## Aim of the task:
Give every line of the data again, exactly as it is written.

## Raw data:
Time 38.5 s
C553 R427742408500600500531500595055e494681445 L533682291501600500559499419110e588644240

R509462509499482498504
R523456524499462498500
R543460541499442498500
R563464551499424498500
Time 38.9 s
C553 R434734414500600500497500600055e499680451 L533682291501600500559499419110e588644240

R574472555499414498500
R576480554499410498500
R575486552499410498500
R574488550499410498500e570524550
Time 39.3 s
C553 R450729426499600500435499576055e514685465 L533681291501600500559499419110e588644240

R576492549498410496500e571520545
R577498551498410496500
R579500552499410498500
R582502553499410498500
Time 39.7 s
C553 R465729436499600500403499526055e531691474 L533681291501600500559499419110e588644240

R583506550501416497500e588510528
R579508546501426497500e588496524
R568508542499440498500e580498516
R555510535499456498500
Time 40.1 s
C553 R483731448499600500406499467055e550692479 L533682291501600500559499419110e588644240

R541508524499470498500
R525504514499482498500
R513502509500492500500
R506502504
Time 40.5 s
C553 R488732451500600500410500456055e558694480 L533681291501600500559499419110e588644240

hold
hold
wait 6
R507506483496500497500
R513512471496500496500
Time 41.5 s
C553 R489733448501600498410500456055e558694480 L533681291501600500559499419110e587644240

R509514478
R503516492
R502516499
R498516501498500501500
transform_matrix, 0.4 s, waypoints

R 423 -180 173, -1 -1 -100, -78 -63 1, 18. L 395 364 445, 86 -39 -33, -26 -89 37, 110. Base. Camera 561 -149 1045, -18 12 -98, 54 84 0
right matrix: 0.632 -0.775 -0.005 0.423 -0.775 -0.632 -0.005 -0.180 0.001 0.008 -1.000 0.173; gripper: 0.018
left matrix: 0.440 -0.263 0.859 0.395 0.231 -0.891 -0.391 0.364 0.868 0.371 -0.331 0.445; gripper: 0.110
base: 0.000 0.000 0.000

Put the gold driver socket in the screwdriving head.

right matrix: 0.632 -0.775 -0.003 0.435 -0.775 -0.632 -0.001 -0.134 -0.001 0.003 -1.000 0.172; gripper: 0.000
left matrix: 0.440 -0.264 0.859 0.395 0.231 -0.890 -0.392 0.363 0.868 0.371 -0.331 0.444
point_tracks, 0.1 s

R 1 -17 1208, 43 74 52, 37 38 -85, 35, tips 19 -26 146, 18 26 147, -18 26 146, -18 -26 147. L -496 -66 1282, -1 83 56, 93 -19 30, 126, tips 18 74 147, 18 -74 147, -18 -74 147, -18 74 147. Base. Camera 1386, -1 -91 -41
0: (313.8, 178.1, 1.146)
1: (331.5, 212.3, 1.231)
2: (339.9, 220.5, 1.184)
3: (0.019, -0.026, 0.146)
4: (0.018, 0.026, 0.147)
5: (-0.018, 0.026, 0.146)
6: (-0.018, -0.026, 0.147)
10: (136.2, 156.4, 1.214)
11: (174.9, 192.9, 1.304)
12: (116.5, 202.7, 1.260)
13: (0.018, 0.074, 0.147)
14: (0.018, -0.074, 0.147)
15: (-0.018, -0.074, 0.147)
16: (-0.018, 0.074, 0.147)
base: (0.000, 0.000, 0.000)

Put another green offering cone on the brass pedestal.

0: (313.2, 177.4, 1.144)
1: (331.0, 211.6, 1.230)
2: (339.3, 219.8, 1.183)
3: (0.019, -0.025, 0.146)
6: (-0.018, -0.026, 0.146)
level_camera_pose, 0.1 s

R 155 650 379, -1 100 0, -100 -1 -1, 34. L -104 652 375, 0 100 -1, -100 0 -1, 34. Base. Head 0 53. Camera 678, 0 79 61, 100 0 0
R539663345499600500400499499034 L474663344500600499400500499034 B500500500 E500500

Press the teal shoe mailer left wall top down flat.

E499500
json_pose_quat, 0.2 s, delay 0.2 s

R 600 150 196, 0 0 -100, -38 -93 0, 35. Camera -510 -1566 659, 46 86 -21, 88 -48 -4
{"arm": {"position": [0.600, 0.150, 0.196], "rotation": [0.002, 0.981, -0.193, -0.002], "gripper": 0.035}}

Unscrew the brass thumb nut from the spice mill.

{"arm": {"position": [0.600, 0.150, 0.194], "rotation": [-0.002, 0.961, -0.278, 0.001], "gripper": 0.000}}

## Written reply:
Time 38.5 s
C553 R427742408500600500531500595055e494681445 L533682291501600500559499419110e588644240

R509462509499482498504
R523456524499462498500
R543460541499442498500
R563464551499424498500
Time 38.9 s
C553 R434734414500600500497500600055e499680451 L533682291501600500559499419110e588644240

R574472555499414498500
R576480554499410498500
R575486552499410498500
R574488550499410498500e570524550
Time 39.3 s
C553 R450729426499600500435499576055e514685465 L533681291501600500559499419110e588644240

R576492549498410496500e571520545
R577498551498410496500
R579500552499410498500
R582502553499410498500
Time 39.7 s
C553 R465729436499600500403499526055e531691474 L533681291501600500559499419110e588644240

R583506550501416497500e588510528
R579508546501426497500e588496524
R568508542499440498500e580498516
R555510535499456498500
Time 40.1 s
C553 R483731448499600500406499467055e550692479 L533682291501600500559499419110e588644240

R541508524499470498500
R525504514499482498500
R513502509500492500500
R506502504
Time 40.5 s
C553 R488732451500600500410500456055e558694480 L533681291501600500559499419110e588644240

hold
hold
wait 6
R507506483496500497500
R513512471496500496500
Time 41.5 s
C553 R489733448501600498410500456055e558694480 L533681291501600500559499419110e587644240

R509514478
R503516492
R502516499
R498516501498500501500
transform_matrix, 0.4 s, waypoints

R 423 -180 173, -1 -1 -100, -78 -63 1, 18. L 395 364 445, 86 -39 -33, -26 -89 37, 110. Base. Camera 561 -149 1045, -18 12 -98, 54 84 0
right matrix: 0.632 -0.775 -0.005 0.423 -0.775 -0.632 -0.005 -0.180 0.001 0.008 -1.000 0.173; gripper: 0.018
left matrix: 0.440 -0.263 0.859 0.395 0.231 -0.891 -0.391 0.364 0.868 0.371 -0.331 0.445; gripper: 0.110
base: 0.000 0.000 0.000

Put the gold driver socket in the screwdriving head.

right matrix: 0.632 -0.775 -0.003 0.435 -0.775 -0.632 -0.001 -0.134 -0.001 0.003 -1.000 0.172; gripper: 0.000
left matrix: 0.440 -0.264 0.859 0.395 0.231 -0.890 -0.392 0.363 0.868 0.371 -0.331 0.444
point_tracks, 0.1 s

R 1 -17 1208, 43 74 52, 37 38 -85, 35, tips 19 -26 146, 18 26 147, -18 26 146, -18 -26 147. L -496 -66 1282, -1 83 56, 93 -19 30, 126, tips 18 74 147, 18 -74 147, -18 -74 147, -18 74 147. Base. Camera 1386, -1 -91 -41
0: (313.8, 178.1, 1.146)
1: (331.5, 212.3, 1.231)
2: (339.9, 220.5, 1.184)
3: (0.019, -0.026, 0.146)
4: (0.018, 0.026, 0.147)
5: (-0.018, 0.026, 0.146)
6: (-0.018, -0.026, 0.147)
10: (136.2, 156.4, 1.214)
11: (174.9, 192.9, 1.304)
12: (116.5, 202.7, 1.260)
13: (0.018, 0.074, 0.147)
14: (0.018, -0.074, 0.147)
15: (-0.018, -0.074, 0.147)
16: (-0.018, 0.074, 0.147)
base: (0.000, 0.000, 0.000)

Put another green offering cone on the brass pedestal.

0: (313.2, 177.4, 1.144)
1: (331.0, 211.6, 1.230)
2: (339.3, 219.8, 1.183)
3: (0.019, -0.025, 0.146)
6: (-0.018, -0.026, 0.146)
level_camera_pose, 0.1 s

R 155 650 379, -1 100 0, -100 -1 -1, 34. L -104 652 375, 0 100 -1, -100 0 -1, 34. Base. Head 0 53. Camera 678, 0 79 61, 100 0 0
R539663345499600500400499499034 L474663344500600499400500499034 B500500500 E500500

Press the teal shoe mailer left wall top down flat.

E499500
json_pose_quat, 0.2 s, delay 0.2 s

R 600 150 196, 0 0 -100, -38 -93 0, 35. Camera -510 -1566 659, 46 86 -21, 88 -48 -4
{"arm": {"position": [0.600, 0.150, 0.196], "rotation": [0.002, 0.981, -0.193, -0.002], "gripper": 0.035}}

Unscrew the brass thumb nut from the spice mill.

{"arm": {"position": [0.600, 0.150, 0.194], "rotation": [-0.002, 0.961, -0.278, 0.001], "gripper": 0.000}}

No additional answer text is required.